The two approaches may have the same network-level semantics, but they don't have the same security properties. Protected ports (aka capabilities) are fundamentally more secure than addresses. Unless you spawn an agent for every channel, in which case addresses and ports are now synonymous.

Forgeability

Aren't addresses forgeable were channels not? I don't see how we can make adresses and ports equivalent if we can forge an arbitrary address and therefore gain access to the process behind it but ports must be passed explicitly.

I have thought of that, but

I have thought of that, but I would imagine an address is not forgeable within a language. Even if it is, we could make them capabilities by making the addresses sparse (ie. unguessable).

Can vs. Must

We can make capabilities out of them, but if we can forge addresses then there's this hole where addresses aren't used as capabilities, similar to OO languages that can be used to write programs using caps but basically fail at it because the backdoor is there and widely used in the base libraries. I agree that we can make forgeable addresses unguessable (e.g. the whole safe URI concept) but this is an encoding and the properties of the encoding don't hold outside it (i.e. in the host language), so we can only say that sparse unguessable addresses are equivalent to capabilities, but if the program uses something else all the bets are off. In a capability environment we can look at the port definition and know for sure what capabilities the program attached to it has, but sparse unguessable addresses don't have the same property.

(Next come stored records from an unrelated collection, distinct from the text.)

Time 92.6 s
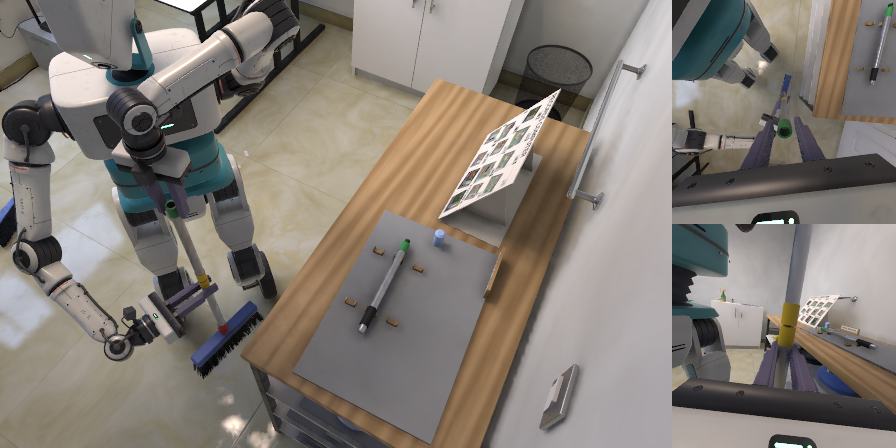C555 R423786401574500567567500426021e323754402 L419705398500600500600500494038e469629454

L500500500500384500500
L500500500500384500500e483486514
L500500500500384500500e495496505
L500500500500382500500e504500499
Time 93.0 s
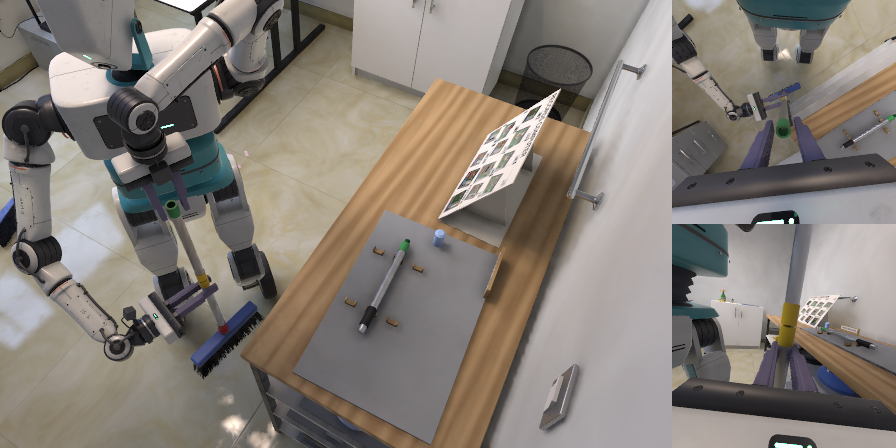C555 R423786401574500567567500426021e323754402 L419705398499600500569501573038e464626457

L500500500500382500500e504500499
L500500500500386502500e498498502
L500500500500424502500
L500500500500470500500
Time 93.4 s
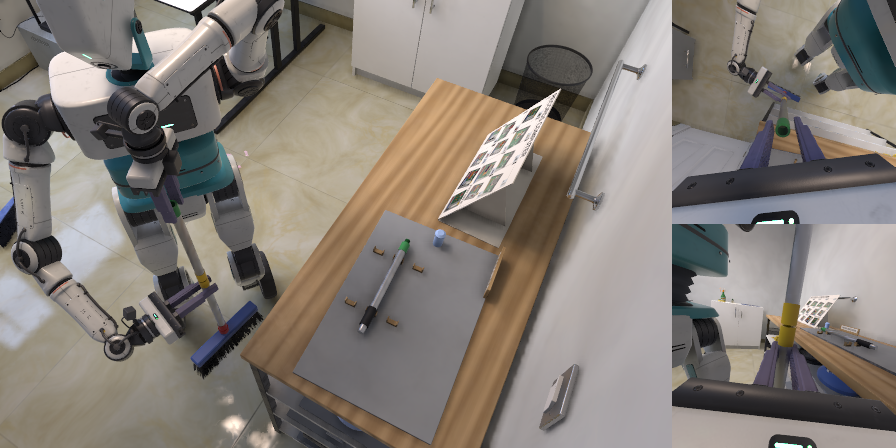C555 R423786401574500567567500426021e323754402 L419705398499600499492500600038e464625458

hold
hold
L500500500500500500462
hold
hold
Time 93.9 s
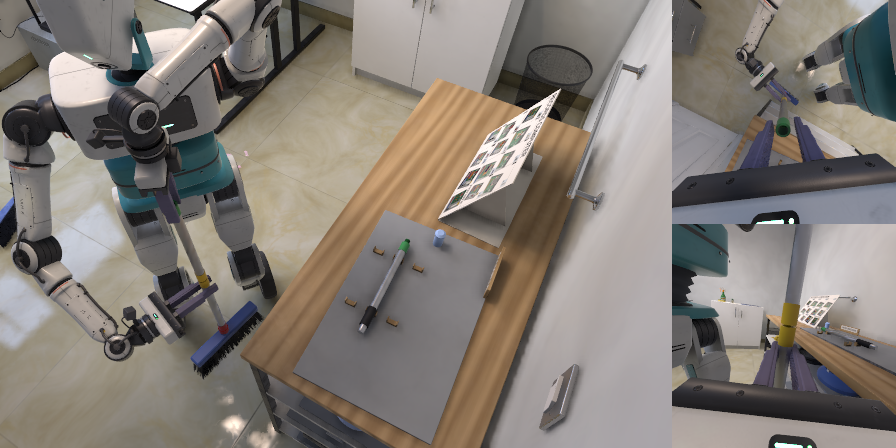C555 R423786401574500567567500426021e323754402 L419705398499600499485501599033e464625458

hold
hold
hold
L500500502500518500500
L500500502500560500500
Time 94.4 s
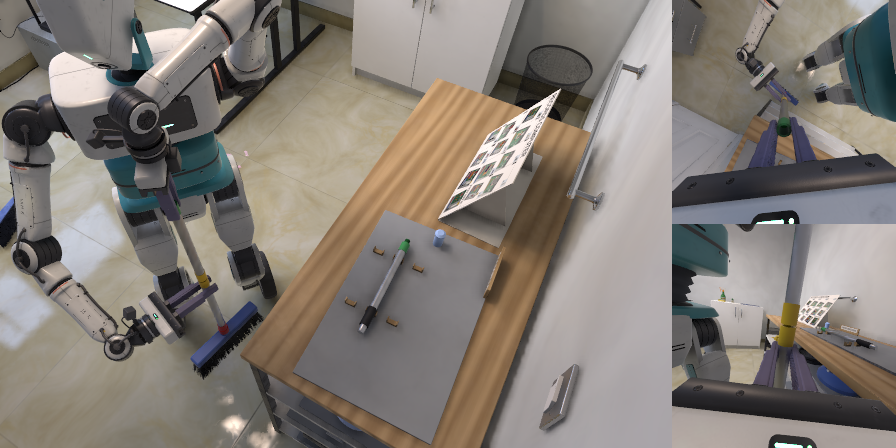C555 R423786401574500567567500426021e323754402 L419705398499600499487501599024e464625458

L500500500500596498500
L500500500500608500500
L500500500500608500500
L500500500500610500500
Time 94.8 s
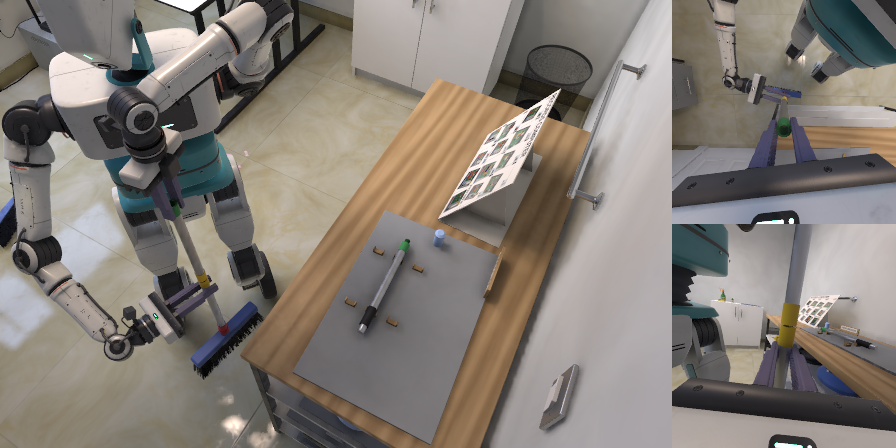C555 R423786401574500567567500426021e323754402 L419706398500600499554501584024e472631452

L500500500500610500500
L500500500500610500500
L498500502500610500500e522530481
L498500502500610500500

On an open network, sparse

On an open network, sparse capabilities are all we have. It's not clear to me that addresses are forgeable though.

advantages of ports

Thank you for the clarification! One reason for preferring ports is that there is less coupling between components. A disadvantage is that components must be explicitly linked: the 'plumbing problem'. We have various plans for dealing with the plumbing problem, notably the distinction between 'cells' that provide structuring and 'processes' that perform actions.

Security will be very important for future concurrent and distributed systems. In IBM's Hermes, a process starts out with one port, through which it receives all of the capabilities it needs to do its job, including ports linking it to other processes. Erasmus can do this too, since ports are first-class, and this approach may turn out to be the basis of our security model.